On 05/23/2013 05:42 AM, Dave Chinner wrote:
> On Wed, May 22, 2013 at 09:37:25PM -0400, Waiman Long wrote:
>> Change log:
>>
>> v2->v3
>>   - Fix the RCU lock problem found by Al Viro.
>>   - Rebase the code to the latest v3.10-rc1 linux mainline.
>>   - Remove patch 4 which may be problematic if the dentry is deleted.
>>   - Rerun performance measurement using 3.10-rc1 kernel.
>>
>> v1->v2
>>   - Include performance improvement in the AIM7 benchmark results because
>>     of this patch.
>>   - Modify dget_parent() to avoid taking the lock, if possible, to further
>>     improve AIM7 benchmark results.
>>
>> During some perf-record sessions of the kernel running the high_systime
>> workload of the AIM7 benchmark, it was found that quite a large portion
>> of the spinlock contention was due to the perf_event_mmap_event()
>> function itself. This perf kernel function calls d_path() which,
>> in turn, call path_get() and dput() indirectly. These 3 functions
>> were the hottest functions shown in the perf-report output of
>> the _raw_spin_lock() function in an 8-socket system with 80 cores
>> (hyperthreading off) with a 3.10-rc1 kernel:
> What was it I said about this patchset when you posted it to speed
> up an Oracle benchmark back in february?

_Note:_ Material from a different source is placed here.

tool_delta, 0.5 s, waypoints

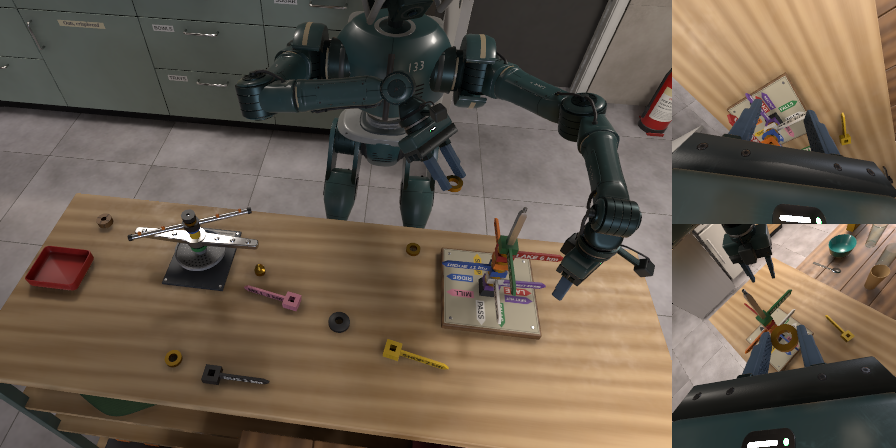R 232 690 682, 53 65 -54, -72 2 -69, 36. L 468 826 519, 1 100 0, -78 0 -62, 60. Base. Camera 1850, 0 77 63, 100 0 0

I'll repeat:
>
> "Nobody should be doing reverse dentry-to-name lookups in a quantity
> sufficient for it to become a performance limiting factor."

Thank for the comment, but my point is that it is the d_lock contention 
is skewing the data about how much spin lock contention had actually 
happened in the workload and it makes it harder to pinpoint problem 
areas to look at. This is not about performance, it is about accurate 
representation of performance data. Ideally, we want the overhead of 
turning on perf instrumentation to be as low as possible.


>
> And that makes whatever that tracepoint is doing utterly stupid.
> Dumping out full paths in a tracepoint is hardly "low overhead", and
> that tracepoint should be stomped on from a great height. Sure,
> print the filename straight out of the dentry into a tracepoint,
> but repeated calculating the full path (probably for the same set of
> dentries) is just a dumb thing to do.
>
> Anyway, your numbers show that a single AIM7 microbenchmark goes
> better under tracing the specific mmap event that uses d_path(), but
> the others are on average a little bit slower. That doesn't convince
> me that this is worth doing. Indeed, what happens to performance
> when you aren't tracing?
>
> Indeed, have you analysed what makes that
> microbenchmark contend so much on the dentry lock while reverse
> lookups are occuring? Dentry lock contention does not necessarily
> indicate a problem with the dentry locks, and without knowing why
> there is contention occuring (esp. compared to the other benchmarks)
> we can't really determine if this is a good solution or not...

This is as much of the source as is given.